Berdamai dengan Elang belum membuat ingatanku pulih seutuhnya. Termasuk pertanyaan terbesarku, yakni tentang Bayu. Lelaki itu, mengapa bisa menjadi suamiku? Aku masih belum mengingatnya, apakah karena rasa yang nyata? atau hanya karena rasa ibanya padaku yang tidak berwali setelah kehilangan ingatanku.
Meski selalu bertanya tentang bagaimana kisahku dengannya bermula, dan menumbuhkan banyak keraguan dan kekecewaan, aku masih tetap saja merindukannya. Atas hari-hari dimana rasanya aku tak akan lagi mempedulikan masa laluku. Dan ia dengan senang hati memberikan hidupnya untuk mendampingiku dengan segala kerepotan yang kuberi. Saat itu semua seperti akan baik-baik saja. Sampai akhirnya aku tahu ia membohongiku. Dan tak ada yang bisa kulakukan selain meninggalkannya. Setidaknya aku harus melakukan itu, walau aku sendiripun sebenarnya terluka atas apa yang aku putuskan. Tapi itulah yang harus aku lakukan jika seseorang yang aku percayai telah membohongiku. Agar ia juga merasakan luka seperti yang aku rasakan.

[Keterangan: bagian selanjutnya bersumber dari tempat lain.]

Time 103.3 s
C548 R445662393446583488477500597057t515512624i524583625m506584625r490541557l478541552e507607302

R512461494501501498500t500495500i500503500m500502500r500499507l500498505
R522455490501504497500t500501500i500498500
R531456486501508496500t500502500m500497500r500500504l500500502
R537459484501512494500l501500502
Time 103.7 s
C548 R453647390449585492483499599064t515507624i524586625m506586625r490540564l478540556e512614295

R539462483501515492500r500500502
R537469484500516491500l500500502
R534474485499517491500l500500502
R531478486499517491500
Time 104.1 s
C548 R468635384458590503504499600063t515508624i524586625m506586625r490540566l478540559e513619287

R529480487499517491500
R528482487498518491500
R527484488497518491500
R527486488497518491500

Tapi kemudian aku harus bertanya lagi, benarkah ia juga merasakan luka sepertiku? ketika sekarang aku merindukannya, apakah begitu pula dengannya? Yang terakhir kuingat adalah wajah penyesalannya ketika aku beranjak meninggalkannya. Apakah wajah itu akan terus berkembang menjadi wajah yang bersedih. Meriindukan istri yang tidak sengaja ia lukai? Mencintainya namun malah menyakitinya? atau ia hanya akan merasa bersalah telah berbohong pada wanita malang sepertiku?

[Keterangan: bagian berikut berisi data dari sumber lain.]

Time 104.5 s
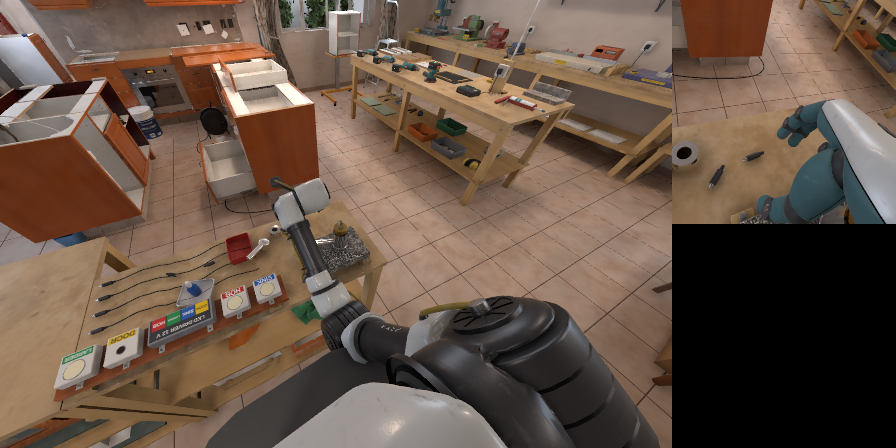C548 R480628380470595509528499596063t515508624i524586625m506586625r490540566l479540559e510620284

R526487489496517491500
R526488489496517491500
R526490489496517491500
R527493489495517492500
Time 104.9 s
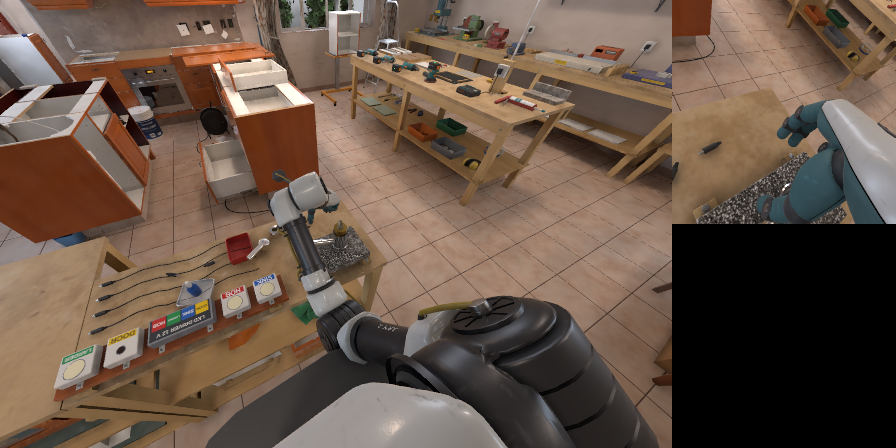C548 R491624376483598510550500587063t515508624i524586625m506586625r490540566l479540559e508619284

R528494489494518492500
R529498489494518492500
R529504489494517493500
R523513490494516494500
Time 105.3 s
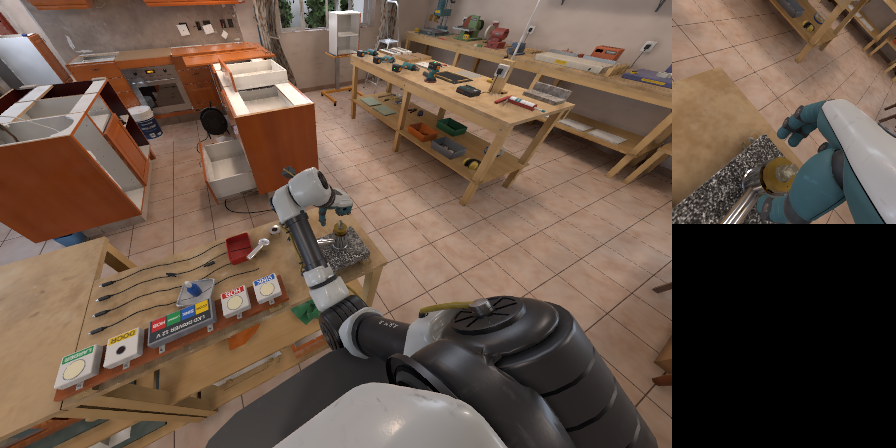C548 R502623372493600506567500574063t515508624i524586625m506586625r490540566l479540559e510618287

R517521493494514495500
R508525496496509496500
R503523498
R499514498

Memikirkan satu nama, Bayu. Melahirkan terlalu banyak pertanyaan yang tidak tahu bagaimana menemukan jawabannya. Haruskah aku menghubunginya? atau cukup diam saja. Haruskah aku datang dan memarahinya? atau melupakannya saja? Pertanyaan kian menumpuk membuat semua menjadi semakin sulit dipahami.
***
BRUKKK
Suara keras berasal dari kamar Bu Endah membuatku meninggalkan makanan yang sedang kumasak diatas kompor. Kakiku geetar tak karuan, takut akan hal yang terjadi.

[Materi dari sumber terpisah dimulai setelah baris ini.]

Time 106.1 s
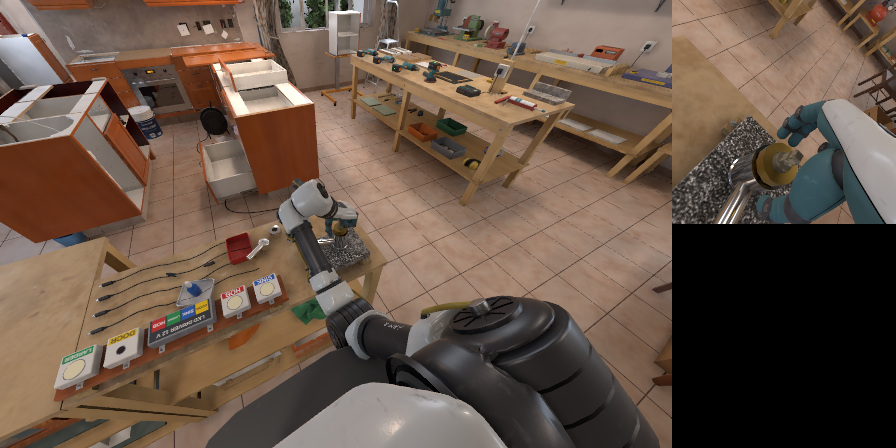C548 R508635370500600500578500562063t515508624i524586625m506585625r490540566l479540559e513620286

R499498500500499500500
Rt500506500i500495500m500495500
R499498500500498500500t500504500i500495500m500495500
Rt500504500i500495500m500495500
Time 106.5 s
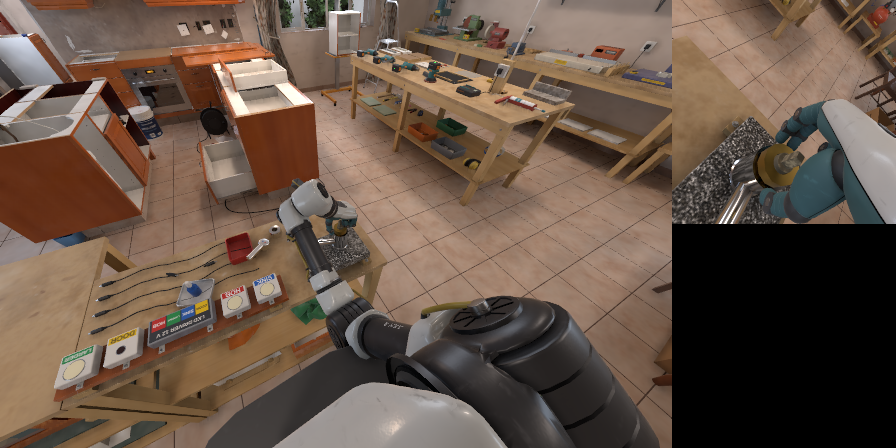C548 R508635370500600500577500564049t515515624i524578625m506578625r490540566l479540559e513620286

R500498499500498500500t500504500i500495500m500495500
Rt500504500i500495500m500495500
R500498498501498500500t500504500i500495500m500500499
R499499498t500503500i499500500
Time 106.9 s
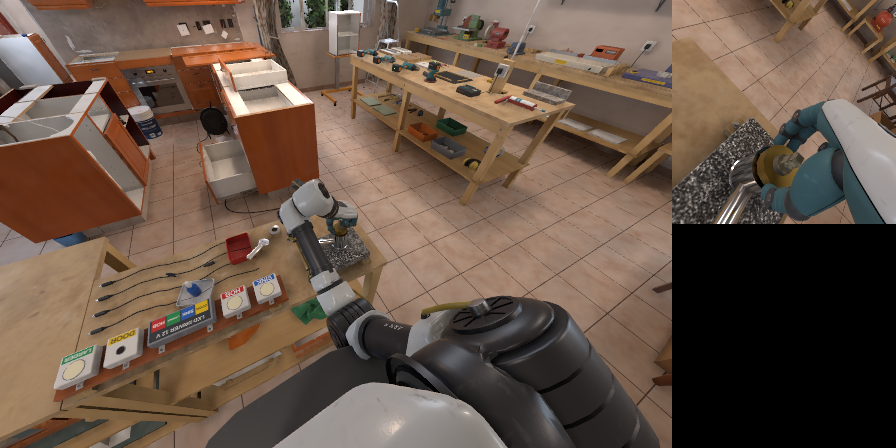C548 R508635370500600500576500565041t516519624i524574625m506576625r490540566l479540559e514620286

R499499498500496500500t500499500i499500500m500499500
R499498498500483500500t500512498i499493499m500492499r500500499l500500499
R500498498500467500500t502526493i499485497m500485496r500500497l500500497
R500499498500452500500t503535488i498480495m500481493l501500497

"Bu Endah..." Panggilku pelan.
Kubuka pintu kamarnya sedikit demi sedikit disertai rasa khawatir.
"Ibu!!" Teriakku seketika melihat tubuhnya tergeletak.
Aku panik tak tahu harus berbuat apa. Akhirnya aku menelpon Bayu, tanpa disengaja. Akibat rasa khawatir yang membuatku tak lagi bisa melakukan sesuatu dengan berpikir panjang.
Bayu mengatakan akan meminta ambulan ke tempatku dan membawanya ke rumah sakit. Bayu meminta pihak UGD untuk menyampaikan Bu Endah sebagai pasiennya.
***
"Bu Endah hanya perlu istirahat." Ujar Bayu, menenangkan aku yang panik.
Aku mengangguk tanpa berkata apa-apa. Aku menatap kaki bayu sambil tertunduk. Aku ingin melihat matanya tapi entah kenapa aku tak bisa. Aku malah meneteskan air mata karena itu. Memikirkan Bu Endah dan mengingat kekecewaanku pada Bayu membuat hatiku tak mau lagi menahan tangis.
"Fin.." Panggilnya lagi, tanpa beranjak dari hadapanku sejak tadi.
"Pulanglah, biar Bu Endah aku yang jaga."
Aku mengangguk. Segera ku seka air mata dan berbalik. Namun ia kembali memanggil namaku ketika jarak kita lima langlah jauhnya.
Ia berlari kecil menghampiriku.
"Pakailah." Katanya sambil memberikan jaket miliknya. Aku terdiam melihat perlakuaannya padaku.
"Diluar dingin." Lanjutnya sambil menarik tanganku dan menyimpan jaket itu diatasnya. Ia tak menungguku mengatakan apa-apa. Ia langsung pergi dan tak terlihat lagi.
Sementara aku perlahan memakai jaket itu pada tubuhku yang dingin dan sedikit gemetar. Sebenarnya aku masih menahan tangis, apalagi ketika ia menarik tanganku. Yang aku inginkan aku juga menarik tangannya dan masuk kedalam pelukannya. Tapi tubuhku tidak melakukannya. Rinduku menjadi geram dan menyiksa hatiku.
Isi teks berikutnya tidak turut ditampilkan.